In a real app, decorators usually work together rather than in isolation:

```python theme={null}
@app.boot()
async def on_boot():
    print("[support-ops] runtime ready")


@app.message()
async def handle(session: cpsl.Session, msg: cpsl.Message):
    if "sync" in msg.text.lower():
        handle = await sync_threads.submit(session=session)
        await session.show_task(handle, message="Thread sync started")
        return

    await session.reply("Ask for a sync or ask for analysis.")


@app.task(retries=2, lock="mailbox:sync")
async def sync_threads(session: cpsl.Session | None = None):
    if session:
        await session.notify("Syncing Gmail threads...")
    ...


@app.schedule("0 * * * *")
async def hourly_sync():
    await sync_threads.submit()
```

That one slice already shows the usual Capsule pattern:

* lifecycle hooks prepare the runtime
* message handlers decide what the user wants
* tasks own side effects and longer work
* schedules keep the app moving without user input

## Functional app decorators

These require `app = cpsl.App(..., image=cpsl.Image(), ...)`.

| Decorator             | Purpose                               |
| --------------------- | ------------------------------------- |
| `@app.boot()`         | Run once when the runtime starts      |
| `@app.shutdown()`     | Run when the runtime is shutting down |
| `@app.enter()`        | Run when a new session is created     |
| `@app.exit()`         | Run when a session closes             |
| `@app.message()`      | Handle inbound messages               |
| `@app.task(...)`      | Register a background task            |
| `@app.schedule(cron)` | Register a cron job                   |
| `@app.endpoint(...)`  | Register an HTTP endpoint             |
| `@app.asgi(path=...)` | Mount an ASGI app                     |

## Class-based decorators

When you use `@app.cls(...)`, the handler methods use the global decorator versions:

* `@cpsl.boot()`
* `@cpsl.shutdown()`
* `@cpsl.enter()`
* `@cpsl.exit()`
* `@cpsl.message()`
* `@cpsl.task(...)`
* `@cpsl.schedule(cron)`
* `@cpsl.endpoint(...)`
* `@cpsl.asgi(path=...)`

## Lifecycle hooks

### `boot()`

Runs once when the runtime starts.

```python theme={null}
@app.boot()
async def on_boot():
    print("ready")
```

### `shutdown()`

Runs during runtime shutdown.
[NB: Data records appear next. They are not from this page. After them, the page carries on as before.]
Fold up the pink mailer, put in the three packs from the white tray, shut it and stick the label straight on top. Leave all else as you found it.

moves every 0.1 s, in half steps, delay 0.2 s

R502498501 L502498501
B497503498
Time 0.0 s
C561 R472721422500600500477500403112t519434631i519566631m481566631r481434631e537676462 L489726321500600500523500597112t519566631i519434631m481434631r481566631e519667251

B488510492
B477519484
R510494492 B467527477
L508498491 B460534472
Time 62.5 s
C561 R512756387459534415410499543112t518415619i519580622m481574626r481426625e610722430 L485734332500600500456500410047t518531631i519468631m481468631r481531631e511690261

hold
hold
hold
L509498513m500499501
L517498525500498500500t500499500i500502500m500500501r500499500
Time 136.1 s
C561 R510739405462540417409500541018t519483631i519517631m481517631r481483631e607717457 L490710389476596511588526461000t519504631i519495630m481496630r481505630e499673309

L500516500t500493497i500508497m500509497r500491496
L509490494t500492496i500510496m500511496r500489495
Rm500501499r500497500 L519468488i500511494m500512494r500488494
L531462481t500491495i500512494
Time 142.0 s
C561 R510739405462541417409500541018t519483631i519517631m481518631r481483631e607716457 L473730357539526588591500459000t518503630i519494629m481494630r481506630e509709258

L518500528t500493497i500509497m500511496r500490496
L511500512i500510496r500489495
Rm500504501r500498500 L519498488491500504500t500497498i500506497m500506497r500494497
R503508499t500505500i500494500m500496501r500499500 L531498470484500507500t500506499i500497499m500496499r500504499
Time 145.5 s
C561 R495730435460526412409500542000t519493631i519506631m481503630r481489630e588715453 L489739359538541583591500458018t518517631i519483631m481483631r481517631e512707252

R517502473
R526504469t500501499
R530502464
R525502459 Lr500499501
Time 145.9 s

Good for cleanup and flush logic.

```python theme={null}
@app.shutdown()
async def on_shutdown():
    print("cleaning up")
```

### `enter()`

Runs when a new session is created. Receives `session`.

```python theme={null}
@app.enter()
async def on_enter(session: cpsl.Session):
    session.data["started"] = True
```

### `exit()`

Runs when a session closes.

```python theme={null}
@app.exit()
async def on_exit(session: cpsl.Session):
    print(f"closing {session.id}")
```

## `message()`

Registers the main inbound handler.

```python theme={null}
from openai import AsyncOpenAI

client = AsyncOpenAI()

@app.message()
async def handle(session: cpsl.Session, msg: cpsl.Message):
    response = await client.chat.completions.create(
        model="gpt-4o-mini",
        messages=[
            {"role": "system", "content": "You are a concise Capsule assistant."},
            *session.chat_messages(msg),
        ],
    )
    await session.reply(response.choices[0].message.content or "No response.")
```

For most apps, this is the main entry point. In a real app, remember to include `image=cpsl.Image(python_packages=["openai"])` and `secrets=["OPENAI_API_KEY"]` on `App(...)` if you want to call the OpenAI SDK directly.

## `task(...)`

Registers a background task and turns the function into a `TaskDescriptor`.

### Arguments

| Argument       | Meaning                                    |
| -------------- | ------------------------------------------ |
| `retries`      | Max retry attempts                         |
| `timeout`      | Task timeout in seconds                    |
| `lock`         | Lock template like `"user:{user_id}"`      |
| `retry_for`    | Exception types that should retry          |
| `callback_url` | URL to POST completion/failure payloads to |
| `process`      | Run in a separate OS process               |

### Example

```python theme={null}
@app.task(retries=2, timeout=60)
async def sync_threads(session: cpsl.Session | None = None):
    if session:
        await session.notify("Syncing Gmail threads...")
    await threads.insert_one(
        {
            "subject": "Renewal review",
            "status": "needs-review",
            "priority": "high",
            "thread_id": "thread_123",
        }
    )
```

Submitting it looks like this:

```python theme={null}
handle = await sync_threads.submit(session=session)
await session.show_task(handle, message="Syncing mailbox...")
```

After decoration, the task object supports:

* `.submit(...)`
* `.schedule(...)`
* `.find(...)`
* `.count(...)`
* `.cancel(...)`

## `schedule(cron)`

Registers a cron handler.

```python theme={null}
@app.schedule("*/5 * * * *")
async def every_five_minutes():
    ...
```

The cron string is standard 5-field cron syntax in UTC.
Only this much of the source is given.